This goes into the right direction IMO. I don't have a strong preference on where the interface should live. Putting it in SCF makes it a bit more "private", not sure we have layering issues with the GPU dialect depending on SCF for these interface purposes.

mlir/include/mlir/Dialect/GPU/TransformOps/GPUDeviceMapper.td
1 ↗(On Diff #473199)

The naming is weird. "Mapper" implies there is a process of mapping. I'd rather call this GPUDeviceMappingAttr.td.

49–60 ↗(On Diff #473199)

This is unused so let's not commit it.

mlir/include/mlir/Dialect/SCF/IR/SCFOps.td
485

Can't we keep the default value here?

485

Also, we can use TypedArrayAttrBase here to specify that only DeviceMappingAttr are accepted.
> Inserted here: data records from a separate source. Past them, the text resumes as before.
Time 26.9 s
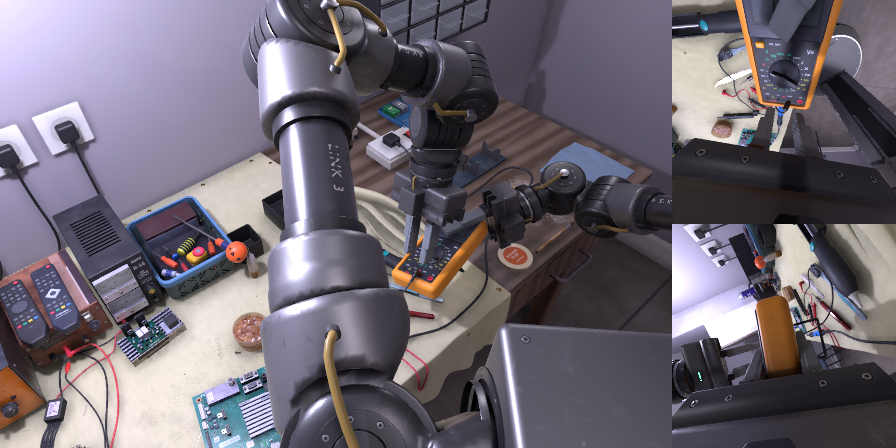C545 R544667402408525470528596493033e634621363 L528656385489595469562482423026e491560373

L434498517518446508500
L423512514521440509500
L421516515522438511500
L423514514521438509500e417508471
mlir/include/mlir/Interfaces/DeviceMappingInterface.h
1 ↗(On Diff #473199)

Nit: 80 cols.

mlir/include/mlir/Interfaces/DeviceMappingInterface.td
1 ↗(On Diff #473199)

Nit: 80 cols

26 ↗(On Diff #473199)

???

mlir/lib/Dialect/GPU/TransformOps/GPUTransformOps.cpp
172

Nit: expand auto unless the type is obvious from line context.

177

Nit: error messages must start with a small letter, unlike comments. Same above.

357

Nit: prefer C++-style casts.

mlir/lib/Dialect/SCF/IR/SCF.cpp
1118

Debug leftover?

mlir/lib/Dialect/SCF/Transforms/BufferizableOpInterfaceImpl.cpp
1148–1156

Can't we just use a foreachThreadOp.getMapping().value_or({}) for the last argument instead? If not, wrap multi-line bodies into braces.

mlir/lib/Dialect/Utils/StaticValueUtils.cpp
70–74 ↗(On Diff #473199)

llvm::to_vector(arrayAttr.getAsRange<Attribute>()) is shorter and likely even removes the need for this function entirely. Just use that at the call sites.

mlir/lib/Interfaces/DeviceMappingInterface.cpp
1–2 ↗(On Diff #473199)

This should have been one line.

mlir/test/Dialect/GPU/transform-gpu-failing.mlir
276

Please add the newline.

herhut added a comment.Nov 7 2022, 5:58 AM

I agree that this goes in the right direction, however, I am unsure what this direction is? Is there a writeup of where this should be going? That would make reviewing these changes easier.

Also, it would be nice to unify this with the mapping attributes on the scf.parallel operation, so that we have one way of doing this. Having a different encoding was fine for the initial experimentation but now that this turns into an interface, we should ensure it works with other scf operations, as well.

guraypp marked 14 inline comments as done.Nov 7 2022, 8:40 AM
guraypp added inline comments.
mlir/include/mlir/Dialect/SCF/IR/SCFOps.td
485

I removed this because we don't have a meaningful default value.
I can introduce a new DeviceMappingAttr like #scf.not_mapped and make this one default value of the $mapping as a next work.

guraypp edited the summary of this revision. (Show Details)Nov 7 2022, 8:41 AM
guraypp marked an inline comment as done.Nov 7 2022, 8:47 AM

I agree that this goes in the right direction, however, I am unsure what this direction is? Is there a writeup of where this should be going? That would make reviewing these changes easier.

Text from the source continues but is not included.